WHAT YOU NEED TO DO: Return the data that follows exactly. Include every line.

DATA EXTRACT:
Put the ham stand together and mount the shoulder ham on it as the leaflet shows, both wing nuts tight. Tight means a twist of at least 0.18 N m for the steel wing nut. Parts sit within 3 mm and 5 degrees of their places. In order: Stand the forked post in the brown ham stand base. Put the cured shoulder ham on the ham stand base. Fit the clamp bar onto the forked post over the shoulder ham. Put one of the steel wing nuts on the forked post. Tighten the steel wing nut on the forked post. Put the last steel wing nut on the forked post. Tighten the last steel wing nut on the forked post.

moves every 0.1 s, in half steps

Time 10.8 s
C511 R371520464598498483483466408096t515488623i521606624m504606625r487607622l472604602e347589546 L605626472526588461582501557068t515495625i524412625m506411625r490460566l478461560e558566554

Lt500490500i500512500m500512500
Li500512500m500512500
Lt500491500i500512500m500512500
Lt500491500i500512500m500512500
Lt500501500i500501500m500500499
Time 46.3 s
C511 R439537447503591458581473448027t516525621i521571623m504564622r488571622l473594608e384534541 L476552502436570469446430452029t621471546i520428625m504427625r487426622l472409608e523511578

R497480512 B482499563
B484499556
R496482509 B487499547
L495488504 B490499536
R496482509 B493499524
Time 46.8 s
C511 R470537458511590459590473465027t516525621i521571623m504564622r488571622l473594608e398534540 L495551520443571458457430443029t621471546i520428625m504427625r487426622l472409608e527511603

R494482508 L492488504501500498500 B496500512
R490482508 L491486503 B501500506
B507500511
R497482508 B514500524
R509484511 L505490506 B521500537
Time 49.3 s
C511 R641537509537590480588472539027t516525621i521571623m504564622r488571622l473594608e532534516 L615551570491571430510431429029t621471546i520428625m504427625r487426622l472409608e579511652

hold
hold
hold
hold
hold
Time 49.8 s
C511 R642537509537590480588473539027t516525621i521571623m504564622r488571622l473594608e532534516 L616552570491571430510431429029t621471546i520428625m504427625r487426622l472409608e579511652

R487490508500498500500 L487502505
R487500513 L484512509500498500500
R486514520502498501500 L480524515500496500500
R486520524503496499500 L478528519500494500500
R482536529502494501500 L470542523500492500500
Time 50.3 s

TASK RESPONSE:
Put the ham stand together and mount the shoulder ham on it as the leaflet shows, both wing nuts tight. Tight means a twist of at least 0.18 N m for the steel wing nut. Parts sit within 3 mm and 5 degrees of their places. In order: Stand the forked post in the brown ham stand base. Put the cured shoulder ham on the ham stand base. Fit the clamp bar onto the forked post over the shoulder ham. Put one of the steel wing nuts on the forked post. Tighten the steel wing nut on the forked post. Put the last steel wing nut on the forked post. Tighten the last steel wing nut on the forked post.

moves every 0.1 s, in half steps

Time 10.8 s
C511 R371520464598498483483466408096t515488623i521606624m504606625r487607622l472604602e347589546 L605626472526588461582501557068t515495625i524412625m506411625r490460566l478461560e558566554

Lt500490500i500512500m500512500
Li500512500m500512500
Lt500491500i500512500m500512500
Lt500491500i500512500m500512500
Lt500501500i500501500m500500499
Time 46.3 s
C511 R439537447503591458581473448027t516525621i521571623m504564622r488571622l473594608e384534541 L476552502436570469446430452029t621471546i520428625m504427625r487426622l472409608e523511578

R497480512 B482499563
B484499556
R496482509 B487499547
L495488504 B490499536
R496482509 B493499524
Time 46.8 s
C511 R470537458511590459590473465027t516525621i521571623m504564622r488571622l473594608e398534540 L495551520443571458457430443029t621471546i520428625m504427625r487426622l472409608e527511603

R494482508 L492488504501500498500 B496500512
R490482508 L491486503 B501500506
B507500511
R497482508 B514500524
R509484511 L505490506 B521500537
Time 49.3 s
C511 R641537509537590480588472539027t516525621i521571623m504564622r488571622l473594608e532534516 L615551570491571430510431429029t621471546i520428625m504427625r487426622l472409608e579511652

hold
hold
hold
hold
hold
Time 49.8 s
C511 R642537509537590480588473539027t516525621i521571623m504564622r488571622l473594608e532534516 L616552570491571430510431429029t621471546i520428625m504427625r487426622l472409608e579511652

R487490508500498500500 L487502505
R487500513 L484512509500498500500
R486514520502498501500 L480524515500496500500
R486520524503496499500 L478528519500494500500
R482536529502494501500 L470542523500492500500
Time 50.3 s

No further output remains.